In February 1880, Doyle spent seven months in Arctic waters as a ship's doctor aboard the whaling ship Hope, earning a total of £ 50 for his work. “I boarded this ship as a big, clumsy youth, and came down the ladder as a strong adult man,” he later wrote in his autobiography. Impressions from the Arctic voyage formed the basis of the story "Captain of the Pole-Star". Two years later, he made a similar voyage to the West Coast of Africa aboard the steamer Mayumba, cruising between Liverpool and the West Coast of Africa.

After receiving a university degree and a bachelor of medicine in 1881, Conan Doyle took up medical practice, first jointly (with an extremely unscrupulous partner - this experience was described in the "Stark Munroe Notes"), then individual, in Plymouth. Finally, in 1891, Doyle decided to make literature his main profession. In January 1884, Cornhill magazine published the story "The Message of Hebeccook Jephson." In those days he met his future wife Louise "Tui" Hawkins; the wedding took place on August 6, 1885.


Sir Arthur Ignatius Conan Doyle(English Sir Arthur Ignatius Conan Doyle)


In 1884, Conan Doyle began work on The Girdleston Trading House, a social and everyday novel with a crime / detective story (influenced by Dickens) about cynical and cruel money-grubbing merchants. It was published in 1890.

In March 1886, Conan Doyle began, and in April he basically completed work on Etude in Crimson (originally supposed to be the title A Tangled Skein, and the two main characters were Sheridan Hope and Ormond Saker). Ward, Locke & Co bought the rights to the novel for £ 25 and printed it in the Beeton's Christmas Annual of 1887, inviting the writer's father, Charles Doyle, to illustrate the novel.

A year later, Doyle's third (and perhaps strangest) novel, The Mystery of Cloomber, was released. The story of the "afterlife" of three vengeful Buddhist monks is the first literary evidence of the author's interest in the paranormal, which later made him a staunch follower of spiritualism.

Historical cycle

In February 1888 A. Conan Doyle completed work on the novel "The Adventures of Micah Clarke", which narrated about the Monmouth rebellion (1685), the purpose of which was to overthrow King James II. The novel was released in November and was warmly received by critics. From that moment on, a conflict arose in Conan Doyle's creative life: on the one hand, the public and publishers demanded new works about Sherlock Holmes; on the other hand, the writer himself was increasingly striving to gain recognition as the author of serious novels (primarily historical ones), as well as plays and poems.

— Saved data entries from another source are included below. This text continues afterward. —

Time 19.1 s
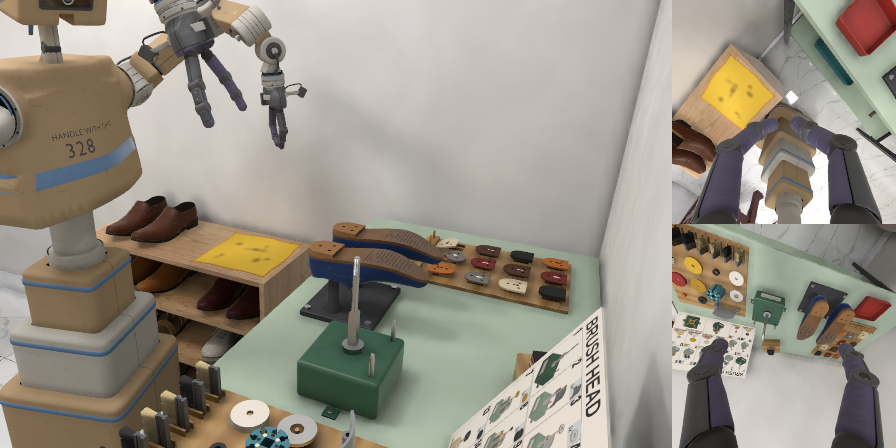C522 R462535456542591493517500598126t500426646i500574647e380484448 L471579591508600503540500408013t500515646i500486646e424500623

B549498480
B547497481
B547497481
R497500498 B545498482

The first serious historical work of Conan Doyle is considered to be the novel "The White Detachment". In it, the author turned to a critical stage in the history of feudal England, taking as a basis a real historical episode of 1366, when a lull came in the Hundred Years War and "white detachments" of volunteers and mercenaries began to appear. Continuing the war in France, they played a decisive role in the struggle of the claimants for the Spanish throne. Conan Doyle used this episode for his artistic purpose: he revived the life and customs of that time, and most importantly, he presented chivalry in a heroic halo, which by that time was already in decline. The White Squad was published in Cornhill magazine (whose publisher, James Penn, declared it “the best historical novel since Ivanhoe”), and was published as a separate book in 1891. Conan Doyle has always said that he considered it one of his best works.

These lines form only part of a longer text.